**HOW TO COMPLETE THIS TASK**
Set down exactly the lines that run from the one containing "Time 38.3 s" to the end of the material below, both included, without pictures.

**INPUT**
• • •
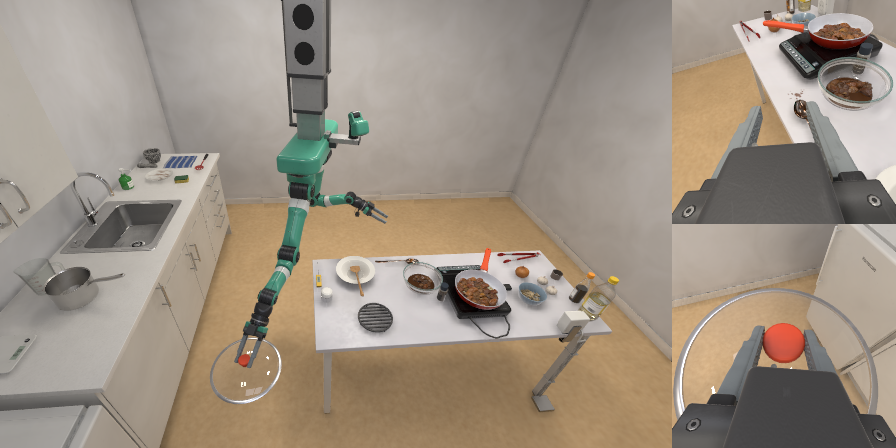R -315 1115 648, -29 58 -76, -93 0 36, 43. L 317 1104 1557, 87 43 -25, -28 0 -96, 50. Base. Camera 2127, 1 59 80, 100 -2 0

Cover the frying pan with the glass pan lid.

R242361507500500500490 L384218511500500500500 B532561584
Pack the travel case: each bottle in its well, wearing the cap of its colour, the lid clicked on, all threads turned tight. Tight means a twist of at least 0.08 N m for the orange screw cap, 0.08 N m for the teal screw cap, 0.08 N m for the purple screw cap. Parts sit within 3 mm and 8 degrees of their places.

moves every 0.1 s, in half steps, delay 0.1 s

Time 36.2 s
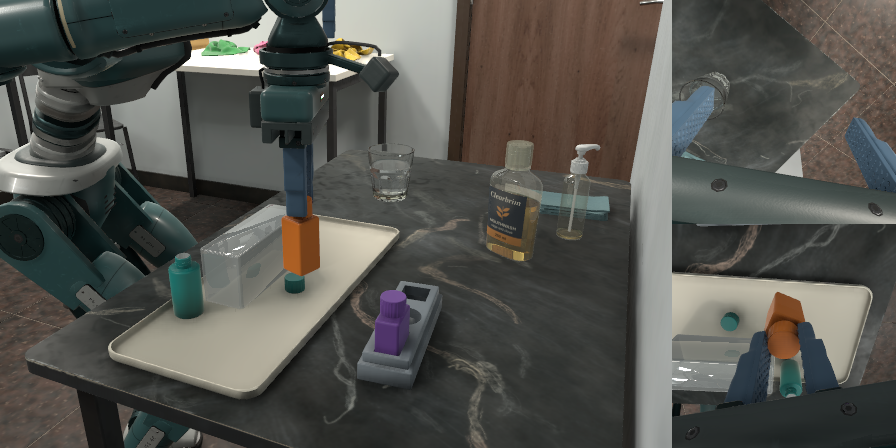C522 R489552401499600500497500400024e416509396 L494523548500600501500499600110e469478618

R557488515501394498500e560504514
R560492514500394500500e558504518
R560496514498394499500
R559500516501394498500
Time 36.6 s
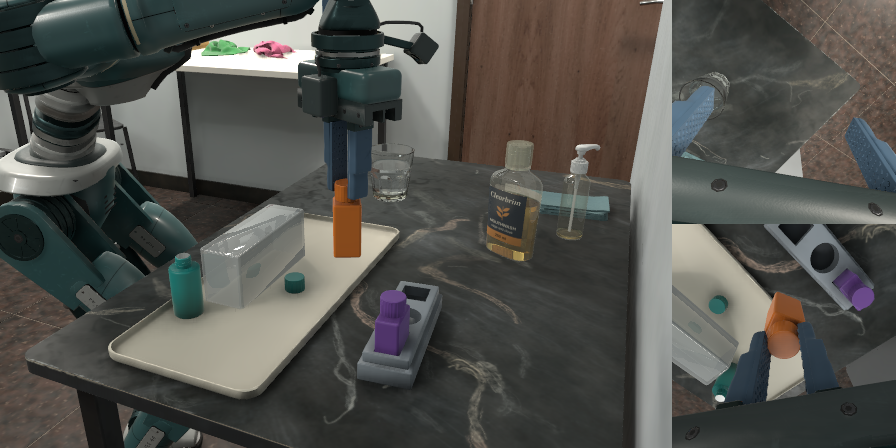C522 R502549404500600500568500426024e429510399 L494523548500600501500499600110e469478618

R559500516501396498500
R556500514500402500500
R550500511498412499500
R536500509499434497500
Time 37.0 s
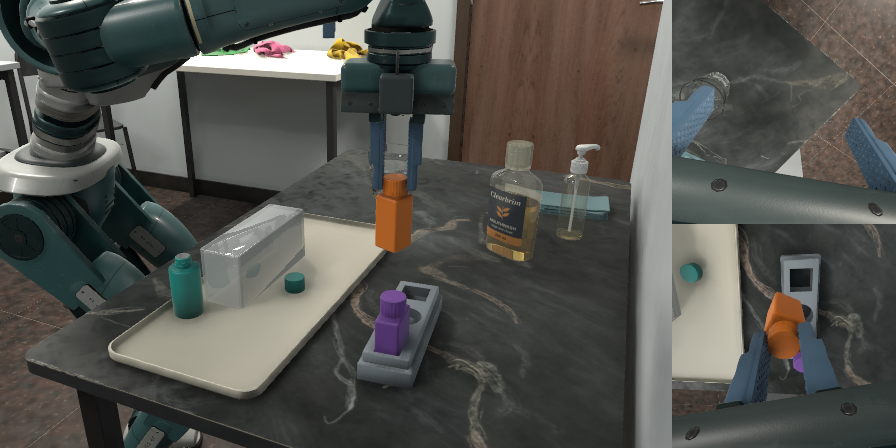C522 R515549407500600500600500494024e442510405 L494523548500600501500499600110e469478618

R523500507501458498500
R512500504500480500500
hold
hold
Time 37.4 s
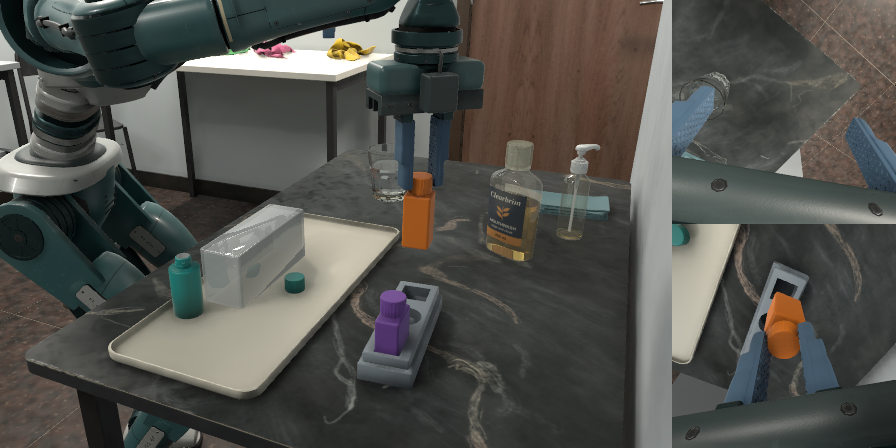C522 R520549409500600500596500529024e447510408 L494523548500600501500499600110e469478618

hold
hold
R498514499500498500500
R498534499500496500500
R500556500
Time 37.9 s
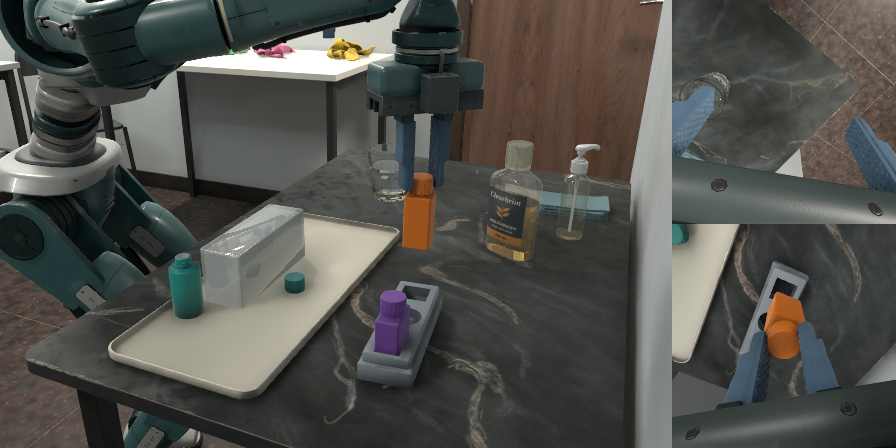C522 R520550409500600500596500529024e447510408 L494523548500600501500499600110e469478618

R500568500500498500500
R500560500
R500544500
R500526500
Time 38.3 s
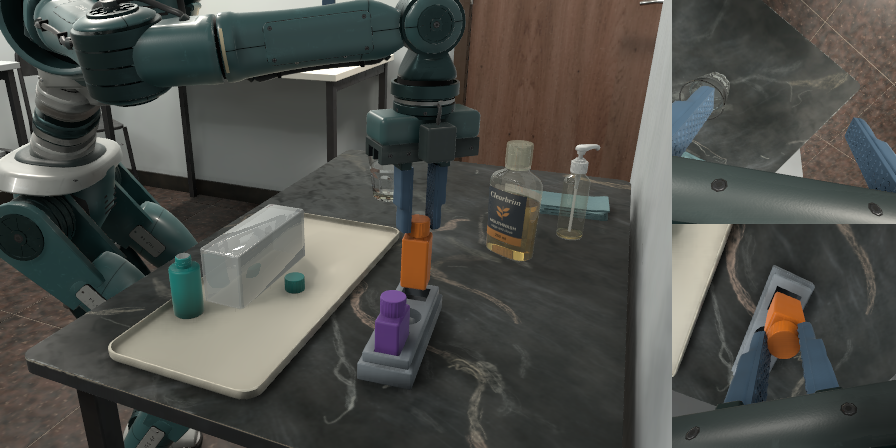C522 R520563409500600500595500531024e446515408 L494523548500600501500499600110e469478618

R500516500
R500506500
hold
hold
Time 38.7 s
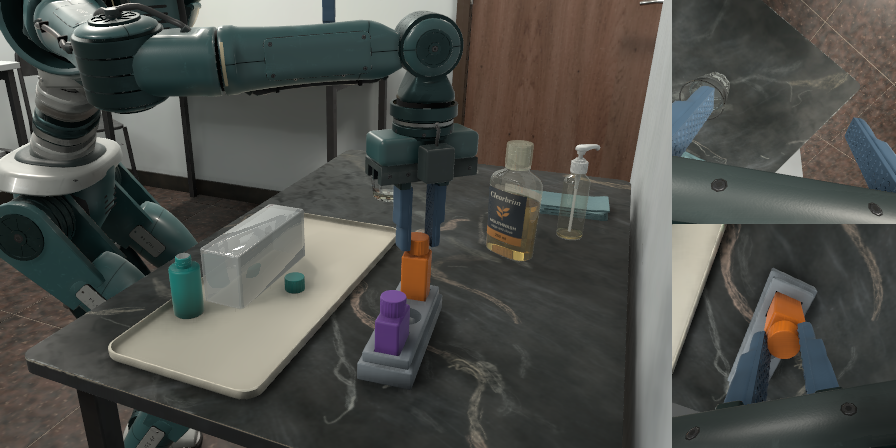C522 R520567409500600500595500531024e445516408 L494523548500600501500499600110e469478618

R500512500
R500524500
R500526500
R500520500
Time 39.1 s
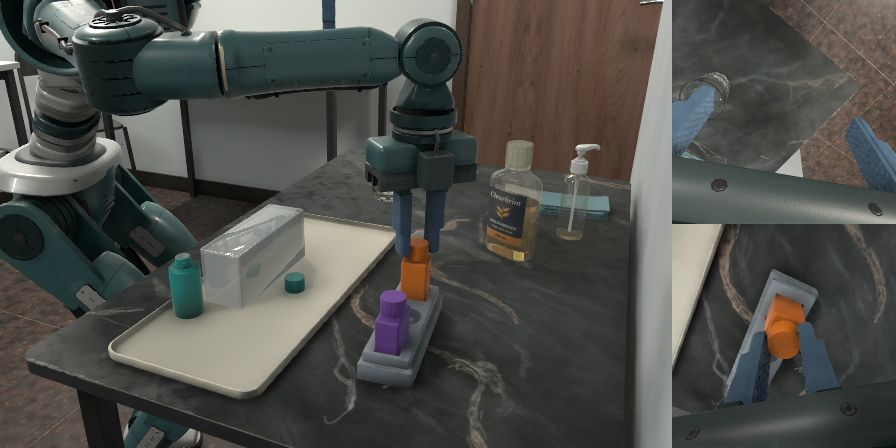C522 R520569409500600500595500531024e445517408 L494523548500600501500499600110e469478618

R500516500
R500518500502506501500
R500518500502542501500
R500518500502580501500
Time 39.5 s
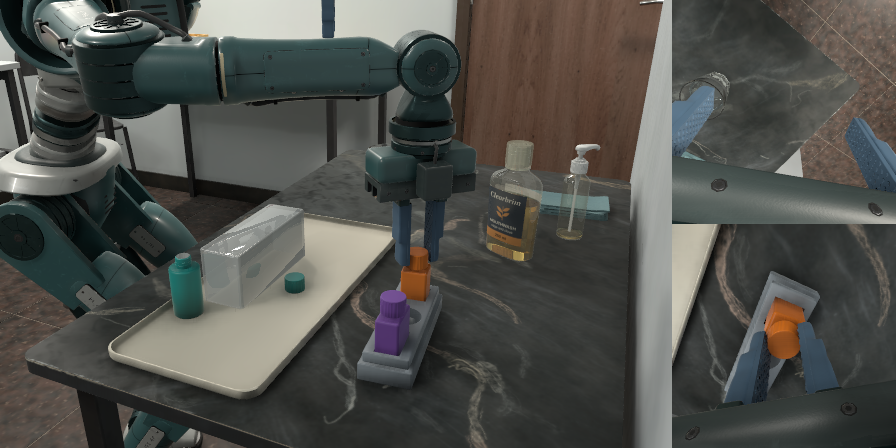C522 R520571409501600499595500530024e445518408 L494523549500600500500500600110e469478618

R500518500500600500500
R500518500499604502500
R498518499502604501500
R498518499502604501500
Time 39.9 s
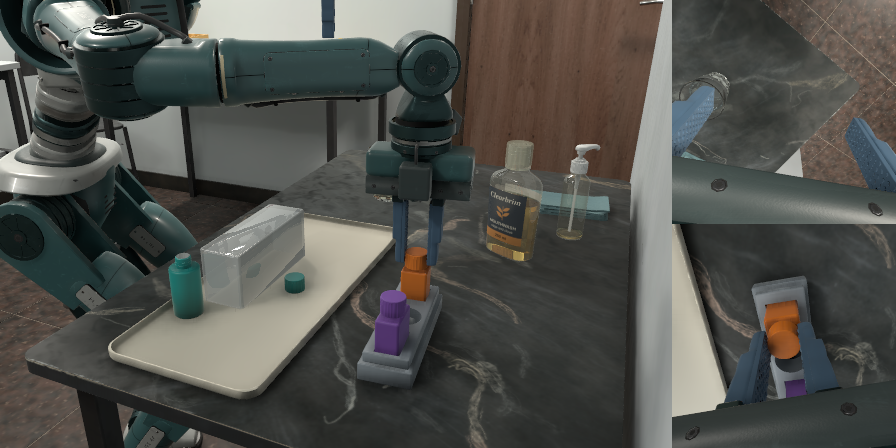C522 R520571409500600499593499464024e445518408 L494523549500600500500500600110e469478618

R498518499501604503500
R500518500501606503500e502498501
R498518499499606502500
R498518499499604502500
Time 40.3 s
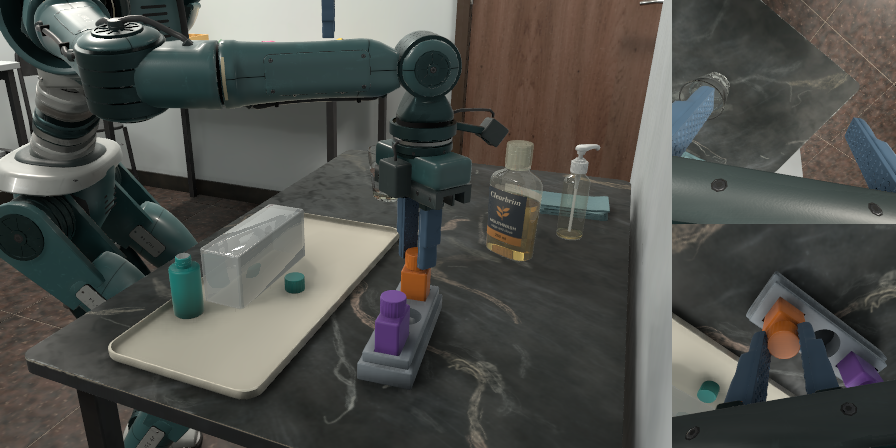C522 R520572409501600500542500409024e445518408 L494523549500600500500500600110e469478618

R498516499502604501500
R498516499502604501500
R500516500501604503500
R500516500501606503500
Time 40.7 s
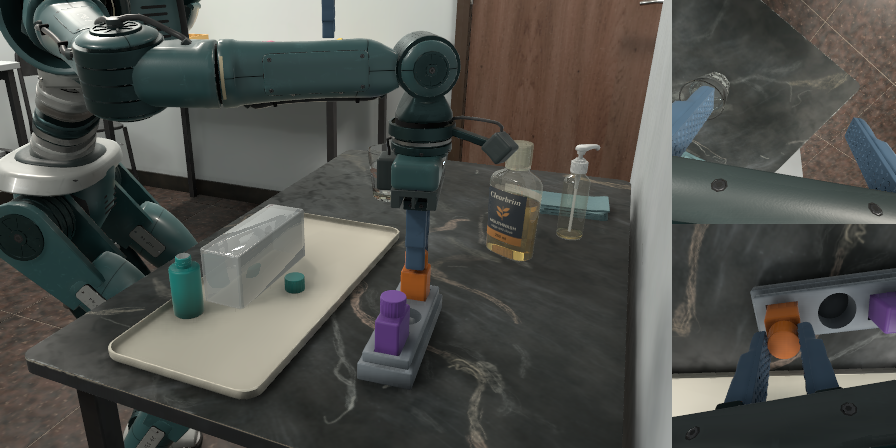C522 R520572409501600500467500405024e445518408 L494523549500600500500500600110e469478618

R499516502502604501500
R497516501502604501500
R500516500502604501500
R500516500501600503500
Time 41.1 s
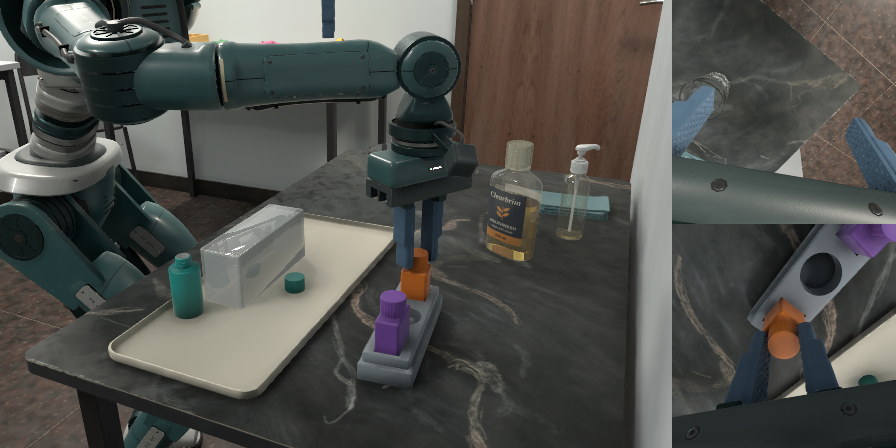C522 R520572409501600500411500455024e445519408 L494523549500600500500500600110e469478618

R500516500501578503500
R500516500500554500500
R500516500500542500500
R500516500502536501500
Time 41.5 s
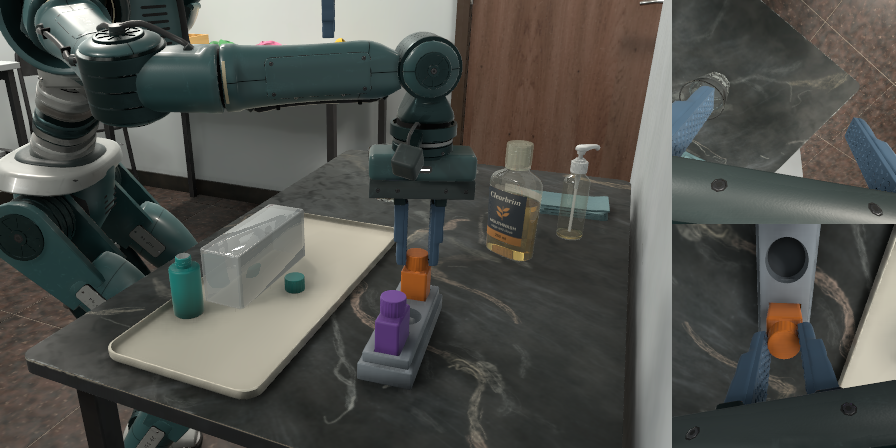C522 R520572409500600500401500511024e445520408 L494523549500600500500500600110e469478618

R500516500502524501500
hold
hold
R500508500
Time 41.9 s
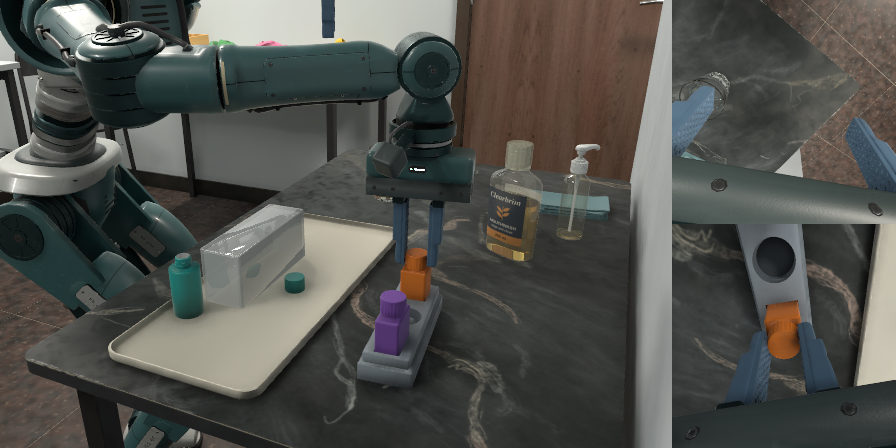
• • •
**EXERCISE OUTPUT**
Time 38.3 s
C522 R520563409500600500595500531024e446515408 L494523548500600501500499600110e469478618

R500516500
R500506500
hold
hold
Time 38.7 s
C522 R520567409500600500595500531024e445516408 L494523548500600501500499600110e469478618

R500512500
R500524500
R500526500
R500520500
Time 39.1 s
C522 R520569409500600500595500531024e445517408 L494523548500600501500499600110e469478618

R500516500
R500518500502506501500
R500518500502542501500
R500518500502580501500
Time 39.5 s
C522 R520571409501600499595500530024e445518408 L494523549500600500500500600110e469478618

R500518500500600500500
R500518500499604502500
R498518499502604501500
R498518499502604501500
Time 39.9 s
C522 R520571409500600499593499464024e445518408 L494523549500600500500500600110e469478618

R498518499501604503500
R500518500501606503500e502498501
R498518499499606502500
R498518499499604502500
Time 40.3 s
C522 R520572409501600500542500409024e445518408 L494523549500600500500500600110e469478618

R498516499502604501500
R498516499502604501500
R500516500501604503500
R500516500501606503500
Time 40.7 s
C522 R520572409501600500467500405024e445518408 L494523549500600500500500600110e469478618

R499516502502604501500
R497516501502604501500
R500516500502604501500
R500516500501600503500
Time 41.1 s
C522 R520572409501600500411500455024e445519408 L494523549500600500500500600110e469478618

R500516500501578503500
R500516500500554500500
R500516500500542500500
R500516500502536501500
Time 41.5 s
C522 R520572409500600500401500511024e445520408 L494523549500600500500500600110e469478618

R500516500502524501500
hold
hold
R500508500
Time 41.9 s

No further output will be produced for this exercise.